= Provisional measure of protection =

Legal procedure to provide temporary relief until a case is decided upon its merits

A provisional measure of protection is the term that the International Court of Justice (ICJ, World Court) uses to describe a procedure "roughly equivalent" to an interim order (which can be either a temporary restraining order or a temporary directive order) in national legal systems. The order has also been termed in the press as preliminary measures. The carrying out of the procedure is termed indicating the provisional measure of protection. Requests for the indication of provisional measures of protection take priority over all other cases before the ICJ due to their urgency.

==History==

As of July 2018, the ICJ had dealt with 36 requests for the indication of provisional measures of protection (the number does not include multiple simultaneous versions of nearly-identical cases; it counts the "Legality of the Use of Force" cases once rather than ten times, but it includes multiple requests arising at different times in the same case by counting the 2004 Avena case twice). In 1989, that number was twelve.

Some of the parties involved include Iran, Pakistan, the United States, Nicaragua, Burkina Faso, and Mali.

On August 13, 2008, during the 2008 South Ossetia War, Georgia submitted a request for the indication of provisional measures of protection. The request was approved by a vote of 8 to 7.

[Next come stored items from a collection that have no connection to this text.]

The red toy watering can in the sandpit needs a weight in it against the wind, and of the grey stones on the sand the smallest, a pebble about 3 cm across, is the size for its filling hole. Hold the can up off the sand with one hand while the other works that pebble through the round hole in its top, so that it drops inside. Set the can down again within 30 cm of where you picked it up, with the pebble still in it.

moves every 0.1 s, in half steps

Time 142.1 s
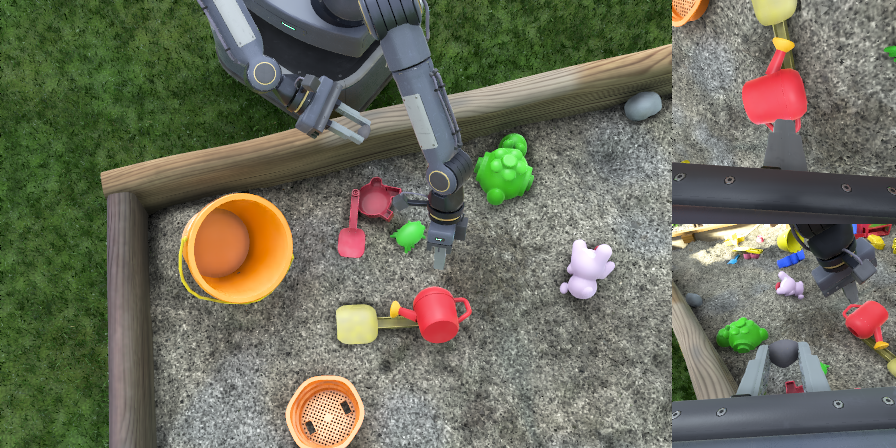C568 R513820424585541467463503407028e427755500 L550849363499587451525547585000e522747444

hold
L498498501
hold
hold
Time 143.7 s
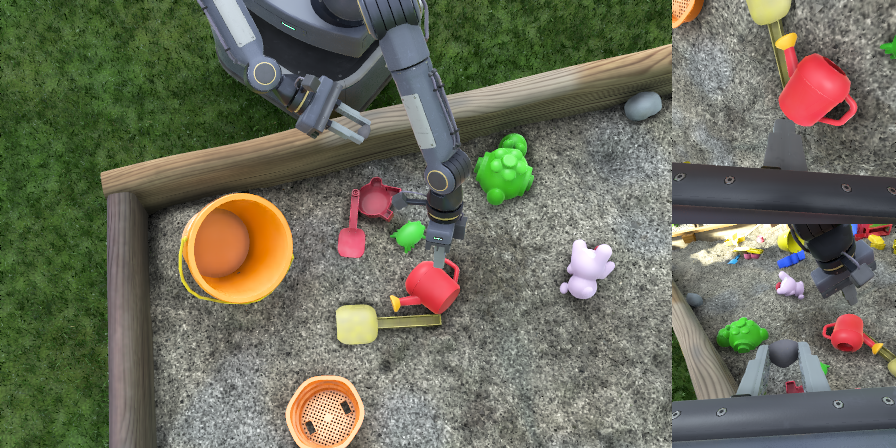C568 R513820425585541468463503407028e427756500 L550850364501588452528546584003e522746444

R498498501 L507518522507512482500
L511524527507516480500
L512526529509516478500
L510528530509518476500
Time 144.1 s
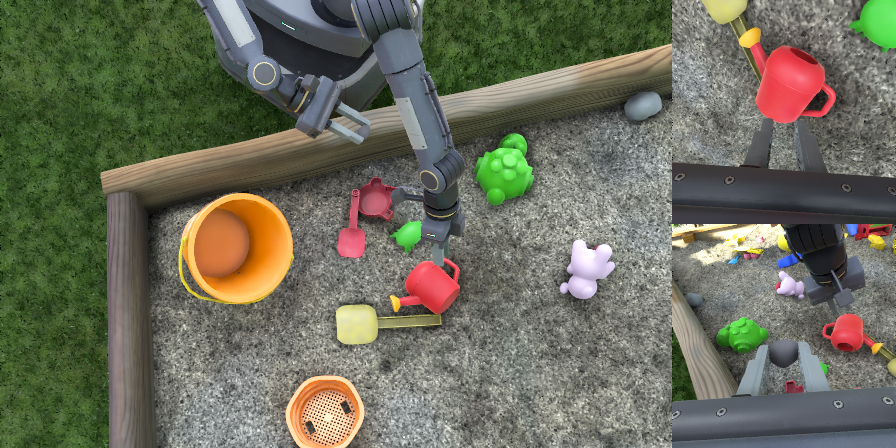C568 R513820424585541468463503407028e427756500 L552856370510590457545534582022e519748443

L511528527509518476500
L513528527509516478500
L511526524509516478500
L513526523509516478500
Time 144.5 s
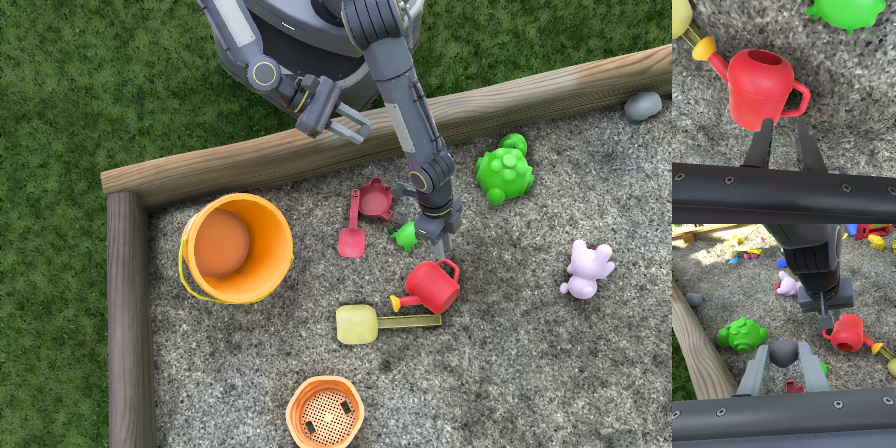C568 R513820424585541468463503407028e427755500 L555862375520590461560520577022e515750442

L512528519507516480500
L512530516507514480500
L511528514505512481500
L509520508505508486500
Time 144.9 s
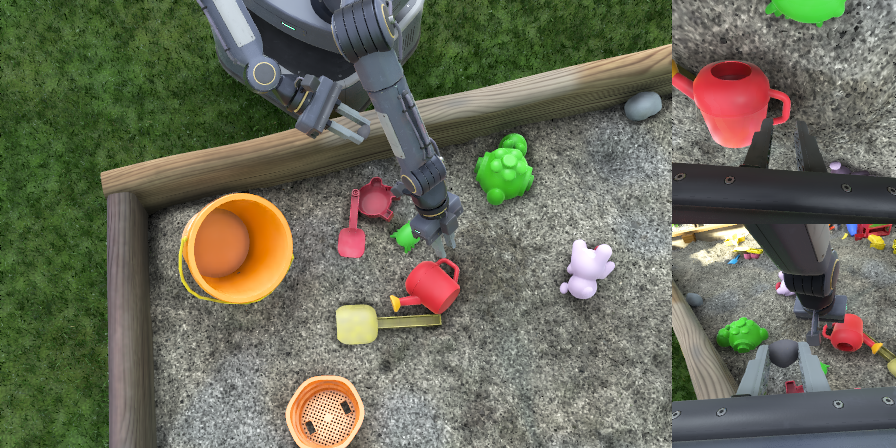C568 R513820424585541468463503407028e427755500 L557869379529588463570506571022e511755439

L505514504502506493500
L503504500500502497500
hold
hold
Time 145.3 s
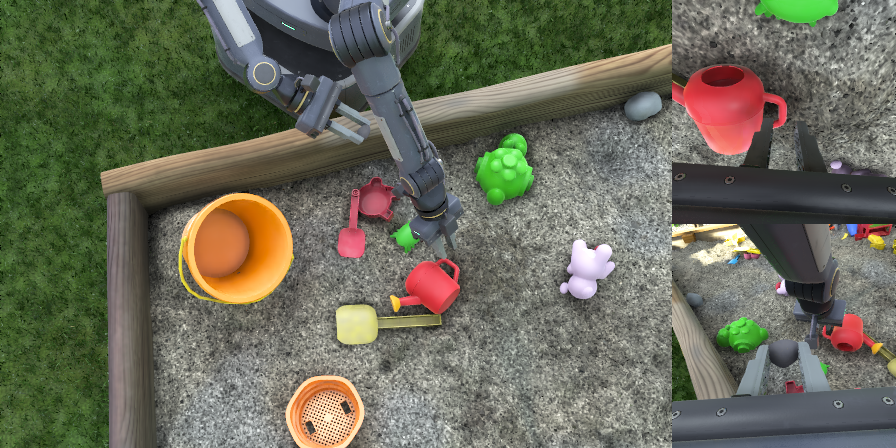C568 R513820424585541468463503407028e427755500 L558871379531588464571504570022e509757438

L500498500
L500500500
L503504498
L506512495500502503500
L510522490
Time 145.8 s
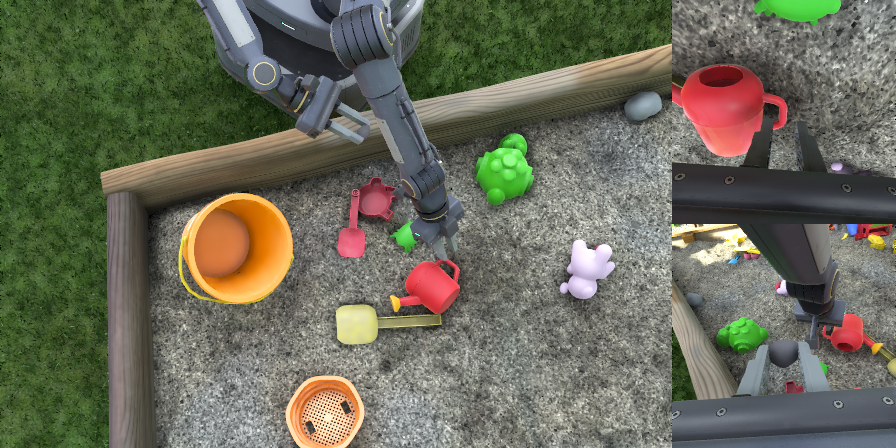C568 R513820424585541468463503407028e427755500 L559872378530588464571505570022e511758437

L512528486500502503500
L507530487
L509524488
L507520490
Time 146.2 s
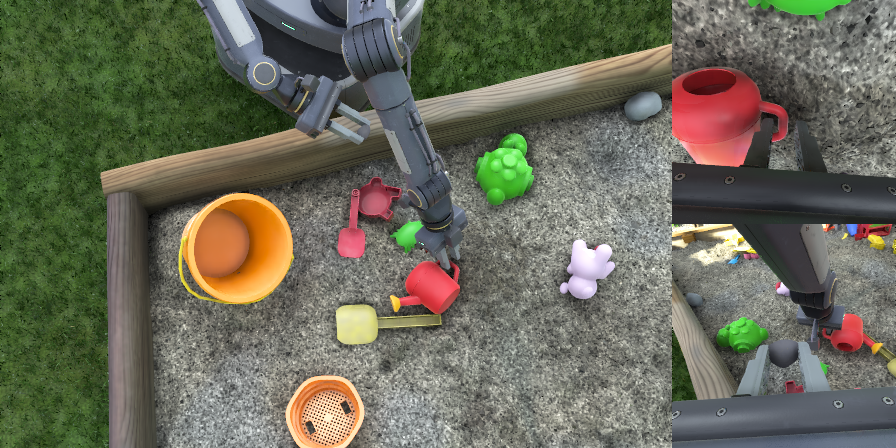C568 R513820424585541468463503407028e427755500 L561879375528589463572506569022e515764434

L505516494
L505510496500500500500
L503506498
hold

In January 2020, The Gambia successfully obtained an ICJ order for preliminary measures against Myanmar "to take urgent measures to protect its Muslim Rohingya population from persecution and atrocities, and preserve evidence of alleged crimes against them" under an enforcement of the 1948 Genocide Convention. The injunction had been registered with the Court some 60 days earlier. The 17-member court issued a unanimous decision. The final ruling might take years to be issued although the preliminary measures order called for the government of Myanmar to report its compliance within four months.